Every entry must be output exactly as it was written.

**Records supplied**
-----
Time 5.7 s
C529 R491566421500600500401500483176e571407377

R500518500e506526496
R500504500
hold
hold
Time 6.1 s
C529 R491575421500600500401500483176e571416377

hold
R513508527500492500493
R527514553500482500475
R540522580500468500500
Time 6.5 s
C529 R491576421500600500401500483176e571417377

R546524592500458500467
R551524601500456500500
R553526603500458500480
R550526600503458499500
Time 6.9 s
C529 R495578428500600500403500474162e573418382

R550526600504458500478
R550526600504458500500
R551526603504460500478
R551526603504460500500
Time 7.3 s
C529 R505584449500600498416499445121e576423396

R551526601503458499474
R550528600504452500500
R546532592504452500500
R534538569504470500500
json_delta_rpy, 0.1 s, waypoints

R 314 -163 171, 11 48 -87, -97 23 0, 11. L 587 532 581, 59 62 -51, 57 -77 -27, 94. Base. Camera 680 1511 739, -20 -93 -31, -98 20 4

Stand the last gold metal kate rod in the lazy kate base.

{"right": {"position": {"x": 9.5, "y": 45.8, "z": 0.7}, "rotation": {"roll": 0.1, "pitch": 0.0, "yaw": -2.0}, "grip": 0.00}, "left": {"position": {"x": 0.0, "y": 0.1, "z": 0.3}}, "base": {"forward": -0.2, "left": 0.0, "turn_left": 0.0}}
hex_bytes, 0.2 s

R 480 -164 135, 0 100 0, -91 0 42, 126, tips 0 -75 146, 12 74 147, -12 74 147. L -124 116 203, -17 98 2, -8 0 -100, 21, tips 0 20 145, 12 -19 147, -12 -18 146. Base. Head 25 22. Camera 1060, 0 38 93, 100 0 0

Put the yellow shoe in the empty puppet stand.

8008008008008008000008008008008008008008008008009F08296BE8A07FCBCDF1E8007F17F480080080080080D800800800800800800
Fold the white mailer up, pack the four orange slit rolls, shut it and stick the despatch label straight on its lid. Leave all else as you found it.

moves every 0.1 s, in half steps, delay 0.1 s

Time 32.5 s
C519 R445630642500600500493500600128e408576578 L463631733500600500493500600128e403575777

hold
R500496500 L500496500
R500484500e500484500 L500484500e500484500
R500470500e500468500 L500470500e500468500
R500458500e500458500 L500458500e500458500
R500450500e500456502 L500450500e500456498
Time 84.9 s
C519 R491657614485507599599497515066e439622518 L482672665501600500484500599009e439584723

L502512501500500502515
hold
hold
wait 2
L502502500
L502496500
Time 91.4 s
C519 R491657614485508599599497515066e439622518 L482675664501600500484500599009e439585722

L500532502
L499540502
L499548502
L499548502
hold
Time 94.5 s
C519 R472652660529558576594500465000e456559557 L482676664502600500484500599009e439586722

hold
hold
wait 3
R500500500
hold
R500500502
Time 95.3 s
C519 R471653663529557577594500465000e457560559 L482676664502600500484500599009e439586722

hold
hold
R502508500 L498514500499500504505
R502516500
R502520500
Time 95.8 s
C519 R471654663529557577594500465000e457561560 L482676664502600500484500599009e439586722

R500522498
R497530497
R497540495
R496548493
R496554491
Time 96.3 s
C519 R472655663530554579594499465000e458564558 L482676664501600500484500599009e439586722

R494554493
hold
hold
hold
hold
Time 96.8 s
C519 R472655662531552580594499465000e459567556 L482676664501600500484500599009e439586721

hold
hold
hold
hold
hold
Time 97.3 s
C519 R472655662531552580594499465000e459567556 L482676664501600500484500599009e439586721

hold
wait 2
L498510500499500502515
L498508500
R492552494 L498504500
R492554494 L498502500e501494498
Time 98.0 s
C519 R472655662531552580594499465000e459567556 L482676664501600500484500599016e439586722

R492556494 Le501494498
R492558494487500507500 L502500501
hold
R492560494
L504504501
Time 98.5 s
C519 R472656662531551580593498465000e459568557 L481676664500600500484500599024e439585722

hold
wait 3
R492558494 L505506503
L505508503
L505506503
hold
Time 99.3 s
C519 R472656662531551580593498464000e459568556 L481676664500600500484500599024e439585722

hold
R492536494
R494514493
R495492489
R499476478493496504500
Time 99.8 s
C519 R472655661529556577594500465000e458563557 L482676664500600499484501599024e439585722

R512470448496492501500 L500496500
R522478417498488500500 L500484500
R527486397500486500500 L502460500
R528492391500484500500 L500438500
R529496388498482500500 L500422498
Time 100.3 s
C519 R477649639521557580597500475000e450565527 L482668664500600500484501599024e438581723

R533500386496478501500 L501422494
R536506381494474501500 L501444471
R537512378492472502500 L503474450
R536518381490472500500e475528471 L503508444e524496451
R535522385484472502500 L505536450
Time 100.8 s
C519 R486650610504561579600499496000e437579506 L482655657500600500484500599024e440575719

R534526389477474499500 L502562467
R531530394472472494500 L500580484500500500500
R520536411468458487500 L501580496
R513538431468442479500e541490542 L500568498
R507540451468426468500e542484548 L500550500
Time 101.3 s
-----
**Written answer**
Time 5.7 s
C529 R491566421500600500401500483176e571407377

R500518500e506526496
R500504500
hold
hold
Time 6.1 s
C529 R491575421500600500401500483176e571416377

hold
R513508527500492500493
R527514553500482500475
R540522580500468500500
Time 6.5 s
C529 R491576421500600500401500483176e571417377

R546524592500458500467
R551524601500456500500
R553526603500458500480
R550526600503458499500
Time 6.9 s
C529 R495578428500600500403500474162e573418382

R550526600504458500478
R550526600504458500500
R551526603504460500478
R551526603504460500500
Time 7.3 s
C529 R505584449500600498416499445121e576423396

R551526601503458499474
R550528600504452500500
R546532592504452500500
R534538569504470500500
json_delta_rpy, 0.1 s, waypoints

R 314 -163 171, 11 48 -87, -97 23 0, 11. L 587 532 581, 59 62 -51, 57 -77 -27, 94. Base. Camera 680 1511 739, -20 -93 -31, -98 20 4

Stand the last gold metal kate rod in the lazy kate base.

{"right": {"position": {"x": 9.5, "y": 45.8, "z": 0.7}, "rotation": {"roll": 0.1, "pitch": 0.0, "yaw": -2.0}, "grip": 0.00}, "left": {"position": {"x": 0.0, "y": 0.1, "z": 0.3}}, "base": {"forward": -0.2, "left": 0.0, "turn_left": 0.0}}
hex_bytes, 0.2 s

R 480 -164 135, 0 100 0, -91 0 42, 126, tips 0 -75 146, 12 74 147, -12 74 147. L -124 116 203, -17 98 2, -8 0 -100, 21, tips 0 20 145, 12 -19 147, -12 -18 146. Base. Head 25 22. Camera 1060, 0 38 93, 100 0 0

Put the yellow shoe in the empty puppet stand.

8008008008008008000008008008008008008008008008009F08296BE8A07FCBCDF1E8007F17F480080080080080D800800800800800800
Fold the white mailer up, pack the four orange slit rolls, shut it and stick the despatch label straight on its lid. Leave all else as you found it.

moves every 0.1 s, in half steps, delay 0.1 s

Time 32.5 s
C519 R445630642500600500493500600128e408576578 L463631733500600500493500600128e403575777

hold
R500496500 L500496500
R500484500e500484500 L500484500e500484500
R500470500e500468500 L500470500e500468500
R500458500e500458500 L500458500e500458500
R500450500e500456502 L500450500e500456498
Time 84.9 s
C519 R491657614485507599599497515066e439622518 L482672665501600500484500599009e439584723

L502512501500500502515
hold
hold
wait 2
L502502500
L502496500
Time 91.4 s
C519 R491657614485508599599497515066e439622518 L482675664501600500484500599009e439585722

L500532502
L499540502
L499548502
L499548502
hold
Time 94.5 s
C519 R472652660529558576594500465000e456559557 L482676664502600500484500599009e439586722

hold
hold
wait 3
R500500500
hold
R500500502
Time 95.3 s
C519 R471653663529557577594500465000e457560559 L482676664502600500484500599009e439586722

hold
hold
R502508500 L498514500499500504505
R502516500
R502520500
Time 95.8 s
C519 R471654663529557577594500465000e457561560 L482676664502600500484500599009e439586722

R500522498
R497530497
R497540495
R496548493
R496554491
Time 96.3 s
C519 R472655663530554579594499465000e458564558 L482676664501600500484500599009e439586722

R494554493
hold
hold
hold
hold
Time 96.8 s
C519 R472655662531552580594499465000e459567556 L482676664501600500484500599009e439586721

hold
hold
hold
hold
hold
Time 97.3 s
C519 R472655662531552580594499465000e459567556 L482676664501600500484500599009e439586721

hold
wait 2
L498510500499500502515
L498508500
R492552494 L498504500
R492554494 L498502500e501494498
Time 98.0 s
C519 R472655662531552580594499465000e459567556 L482676664501600500484500599016e439586722

R492556494 Le501494498
R492558494487500507500 L502500501
hold
R492560494
L504504501
Time 98.5 s
C519 R472656662531551580593498465000e459568557 L481676664500600500484500599024e439585722

hold
wait 3
R492558494 L505506503
L505508503
L505506503
hold
Time 99.3 s
C519 R472656662531551580593498464000e459568556 L481676664500600500484500599024e439585722

hold
R492536494
R494514493
R495492489
R499476478493496504500
Time 99.8 s
C519 R472655661529556577594500465000e458563557 L482676664500600499484501599024e439585722

R512470448496492501500 L500496500
R522478417498488500500 L500484500
R527486397500486500500 L502460500
R528492391500484500500 L500438500
R529496388498482500500 L500422498
Time 100.3 s
C519 R477649639521557580597500475000e450565527 L482668664500600500484501599024e438581723

R533500386496478501500 L501422494
R536506381494474501500 L501444471
R537512378492472502500 L503474450
R536518381490472500500e475528471 L503508444e524496451
R535522385484472502500 L505536450
Time 100.8 s
C519 R486650610504561579600499496000e437579506 L482655657500600500484500599024e440575719

R534526389477474499500 L502562467
R531530394472472494500 L500580484500500500500
R520536411468458487500 L501580496
R513538431468442479500e541490542 L500568498
R507540451468426468500e542484548 L500550500
Time 101.3 s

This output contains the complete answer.